I laugh. “No, I really don’t think you can.” I lift up the sleeve of my shirt to show her a thick ridge of scar running along my left bicep. “I got this at a death metal show. It was…shit, I can’t even remember who was playing. I was a little…blasted, I guess. Some local band at a dive bar in the back end of Denver. I shouldn’t have even been allowed in, ’cause I wasn’t even seventeen yet, but security was a little…lax. Anyway, this guy in the pit had spiked bracelets on his wrists, the spikes were wicked sharp and two inches long, and he was flailing around, kicking, thrashing. He must’ve slashed a dozen people to ribbons, and the band was egging him on. The harder he thrashed, the harder they played. The bouncers had to finally throw him out because he was getting little too psycho even for a death metal show. Well, I got too close, and he caught me on the arm. The spike actually got caught, and I had to kick him away from me to get it loose. It was insane. My mom was so pissed. I needed like, thirteen stitches, and we really didn’t have the money. She was late on rent because of my ass.”
Kylie is justly horrified. “That’s…awful.” She shakes her head. “I didn’t mind the other stuff you played, the first couple of songs. But that’s not really my cup of tea.”
“I didn’t think it would be. I wasn’t trying to tell you what to do, or anything. I just really didn’t think you’d like it.” I pause to formulate a thought. “But then, it’s not really music you’re supposed to like. It’s music you feel. Experience.”
Kylie nods. “Yeah, I can see that. But anyway, about this open mic night.”
I sigh. “Really, Kylie? You still want me for that?” I frown. “I’m really not sure I can even play like that. I’ve never even touched an acoustic guitar. I can’t read sheet music or anything like that. I play by ear.”
“Just try? Please?”
I really don’t want to. Really, really don’t. I mean, it’s not that I give a flying f**k what people think about me. But then…that’s bullshit, because everyone cares what their peers think of them. If you don’t care, I mean, really don’t care, not even deep down where you don’t dare look, then there’s something truly psychologically wrong with you. Either you’re trying to get their approval and trying to fit in and be cool, or you’re just one of the crowd, or you’re like me, on the outside acting hard and aloof, when inside you wish you knew how to be like them. You don’t fit in, and you never will.

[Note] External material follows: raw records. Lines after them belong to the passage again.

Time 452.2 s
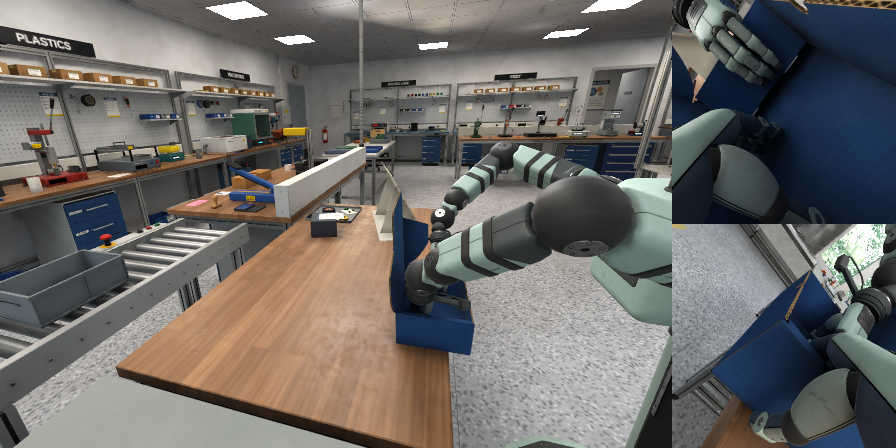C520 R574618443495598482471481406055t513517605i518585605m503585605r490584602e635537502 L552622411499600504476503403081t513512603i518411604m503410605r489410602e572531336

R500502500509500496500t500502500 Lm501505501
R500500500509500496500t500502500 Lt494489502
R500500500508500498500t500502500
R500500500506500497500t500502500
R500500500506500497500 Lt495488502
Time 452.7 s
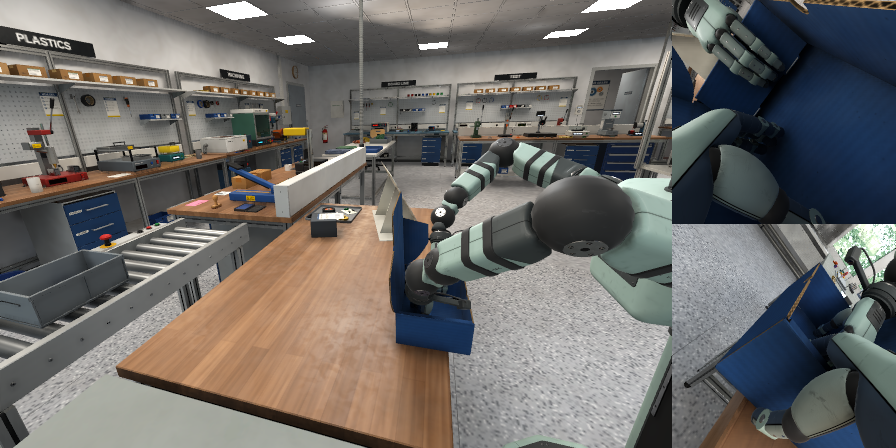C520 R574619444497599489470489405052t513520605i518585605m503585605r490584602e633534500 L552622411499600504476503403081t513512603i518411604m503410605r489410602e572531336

Could I do this open mic night? Yeah, probably. I mean, if I can teach myself to shred via YouTube videos and library books and hours of practice, I can probably learn to play some simple acoustic chords, right?
I groan. “Fine. I’ll try. But I make no promises.”
She does the squeal-and-clap-her-hands thing, and then flings herself across the room to hug me. I’m stiff, frozen. No one hugs me. Mom doesn’t hug me. Overnight hook-ups don’t hug me. I don’t know what to do with a hug. Her arms are around my neck, her body pressed up against mine. Her face is against my chest, and she’s up on her toes to reach, ’cause I’m tall and she’s maybe five-six. She doesn’t let go, but she sinks down on her feet, leans back to look at me, her hands on my shoulders, her eyes accusing.